14 de Novembro de 2018 às 16:26

O jornalista Carlos Caldeira até que se esforçou para enquadrar o prefeito de Porto Velho, Hildon Chaves, e o Secretário Municipal de Educação, César Licório, por eventuais irregularidades no serviço do transporte escolar rural, expondo fatos e indicando provas, mas a Comissão Especial criada para apurar as denúncias não viu indícios suficientes que justificassem infração político-administrativa e, consequentemente, a abertura de Comissão Processante, como orienta a Lei Municipal nº. 1.162, de 22 de julho de 1994.

 

O Relator da Comissão, vereador Antonio Carlos da Silva, reconhece que há problemas no transporte escolar, que a situação é greve, mas daí pedir a cabeça do prefeito, soaria exagero.

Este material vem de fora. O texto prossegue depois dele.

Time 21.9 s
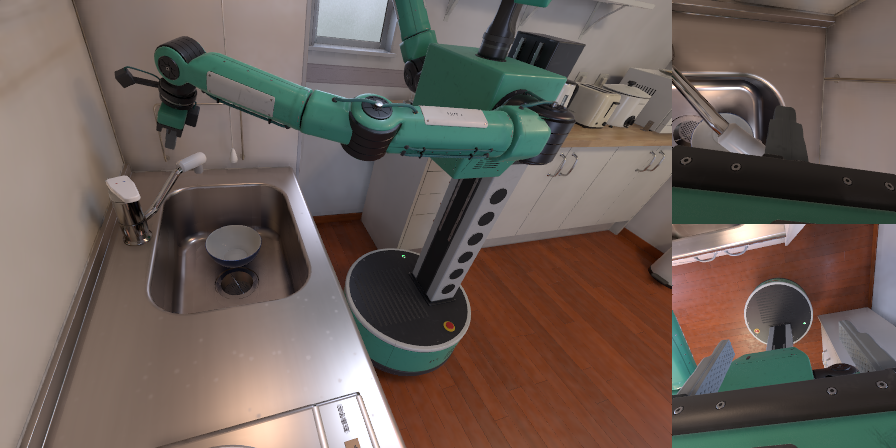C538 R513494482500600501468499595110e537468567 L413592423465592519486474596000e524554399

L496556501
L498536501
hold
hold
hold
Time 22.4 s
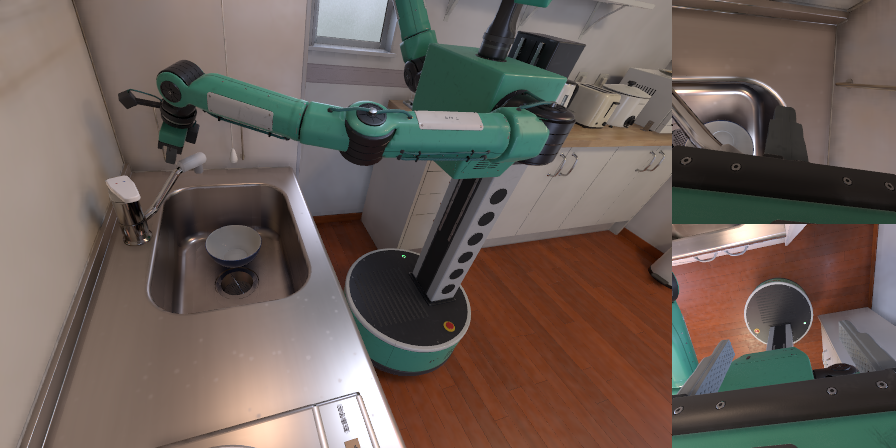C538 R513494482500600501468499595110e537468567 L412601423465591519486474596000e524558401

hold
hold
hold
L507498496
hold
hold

Por isso, recomendou que a denúncia fosse enviada aos órgãos de fiscalização, como Ministério Público, Tribunal de Contas do Estado, Controladoria Geral da União, dentre outras instituições.

 

Isso não quer dizer, contudo, afirmou o Relator, que a Câmara Municipal está alheia ao problema. Pelo contrário, ele mesmo, como presidente do Sindicato dos Trabalhadores em Transporte Rodoviários no Estado de Rondônia (SINTTRAR) garante que já representou o prefeito judicialmente.

 

O vereador Aleks Palitot é outro que não tem medido esforços para tentar resolver a situação. De fevereiro para cá, foram realizadas Audiência Pública e reunião da Comissão de Educação, da qual ele faz parte, com a participação de representantes da SEMED, do Ministério Público, do Conselho Municipal de Educação e representantes das empresas, mas os problemas persistem.

 

Hoje, Licório e membros da equipe do prefeito Hildon Chaves, deveriam comparecer à sala Elenilson Negreiros, anexa ao Plenário, para mais uma reunião, a fim de prestarem informações não somente sobre o transporte escolar como também para falar de outros assuntos relacionados à sua pasta. Dessa vez, Palitot substituiu a palavra convite por convocação. Isso significa que, se não comparecer dentro do prazo, Licório incorrerá em crime de responsabilidade.

 

Mas nem tudo está perdido. Por sugestão do Relator, uma Comissão Parlamentar de Inquérito foi aprovada para investigar o serviço de transporte escolar. Apesar de ser contra a CPI – ela queria uma CP – a vereadora Ellis Regina não perdeu tempo. Antes que Antonio Carlos da Silva concluísse a leitura do seu Relatório, a vereadora já tinha pronto um Requerimento, pedindo a instalação da CPI. Mas espera aí, perguntar-me-ia o leitor, por que uma Comissão Parlamentar de Inquérito, e não uma Comissão Processante? Enquanto esta se caracteriza pela agilidade, aquela, eu diria, é um pouco mais burocrática.